I’m sure Apple will continue to be very successful for many years to come and I expect to buy many products in the future as well (after all, Microsoft and Google don’t feel much better). I’ll surely even give some of those products glowing reviews on this very blog. And yet, I do wonder if the Apple enthusiast crowd as we know is in permanent decline.

You don’t need Daring Fireball, Panic, ATP, Birchtree, or anyone else like us to be massively financially successful (just look at Microsoft and Samsung), but I do find it a bit sad to see Apple stroll down the road to being a totally heartless mega corp like the rest. Why does Apple feel it’s worth trashing their relationship with creators and developers so that they can take 30% of the money I pay an up-and-coming creator who is trying to make rent in time each month?

If Homer was trying to start an internet business today, Tim Cook would be the one smashing up his home office and declaring he didn’t get rich by writing a lot of checks1.

I’ve all but checked out on the Apple community these days. I still follow a few choice folks like David Smith and John Siracusa, but the overall tone of most Apple pundits today feels like that of a kid who was bullied in high school and became the bully’s boss.

Here’s my problem: Apple makes the best products out there today, and they know it.
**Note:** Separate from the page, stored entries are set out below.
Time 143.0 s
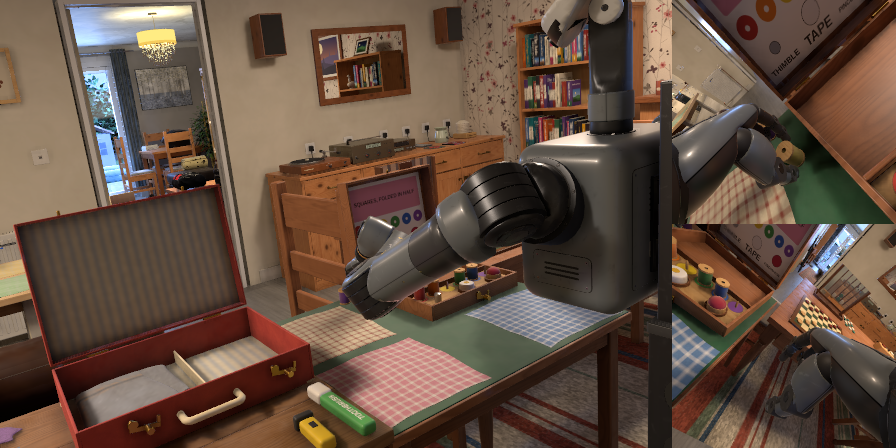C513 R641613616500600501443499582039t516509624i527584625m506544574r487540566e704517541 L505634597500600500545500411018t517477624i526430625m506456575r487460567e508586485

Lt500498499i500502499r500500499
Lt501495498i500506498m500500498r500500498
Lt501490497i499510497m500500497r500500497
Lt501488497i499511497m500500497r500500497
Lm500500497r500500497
They deserve to be rewarded financially for this, but the problem is that they don’t know when to stop.

That mindset tends to be a problem in humans in general. People who are great at saving money tend to be unsure how to spend it when they retire.

I’ve been an Apple supporter since I got my first iPod back in 2003. Whenever I need to get a new electronic item, my first instinct is to grab whatever Apple made and be done with it.
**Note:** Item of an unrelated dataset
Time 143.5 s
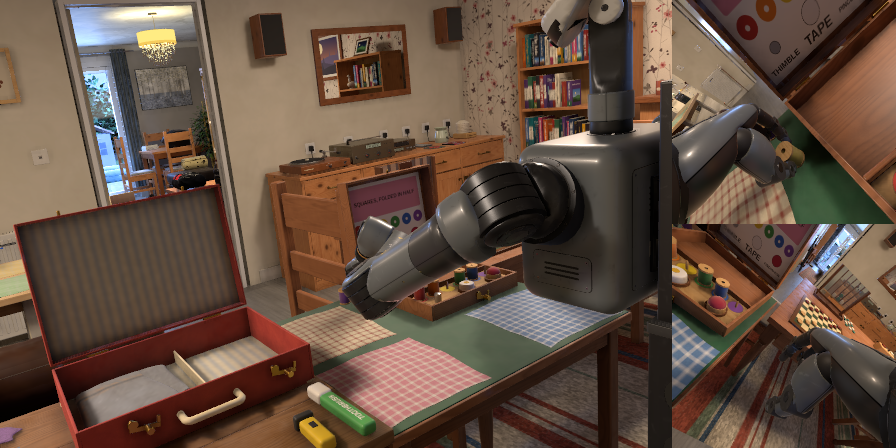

At first, that instinct was pursued with enthusiasm. Now, after twenty years of selfish financial moves, I’m starting to follow that instinct with a funky taste in my mouth, like when you drink a can of pop after not having one in years.

Even if Apple wanted to change their behavior, I’m not sure they even know how to. Just look at how they’ve responded to all the regulations that have been thrown their way.

When they’re told they must allow apps to link to external payment sources, they require you to pay a 5% “Initial Acquisition Fee”.

When they’re told they need to allow for alternative app stores on their platform, they respond with instituting a Core Technology Fee so developers can “utilize the capabilities that we have introduced, including the ability to direct app users to the web to complete purchases at a very competitive rate”.2

Even with a market cap of 3.44 trillion dollars, they still feel the need to charge exceptionally high fees for access to their platforms.3

I guess maybe this is inevitable? Call it enshittification, call it the natural order of things, but I can’t help feeling like we’ve reached peak Apple fandom.

Heh, I suppose this whole blog post could be summarized by this excellent Adam Mastroianni quote:

Notice that, while lots of people are happy to tell you about Golden Ages, nobody ever seems to think one is happening right now. Maybe that’s because the only place a Golden Age can ever happen is in our memory.


  1. I couldn’t help but throw in a Simpsons reference, even if the children are wrong

  2. I can’t help but lol at the use of the word “competitive.” How is this competitive? You are comparing one rate you set yourself to another rate you set yourself! Doesn’t the word “competition” imply more than one party being involved? Either way, if we have to get this into the weeds with semantic compliance with a rule, then you know that one side is just being obstinate. 

  3. Dangit, I never mean to turn these blog posts into rants against capitalism, but here I go again.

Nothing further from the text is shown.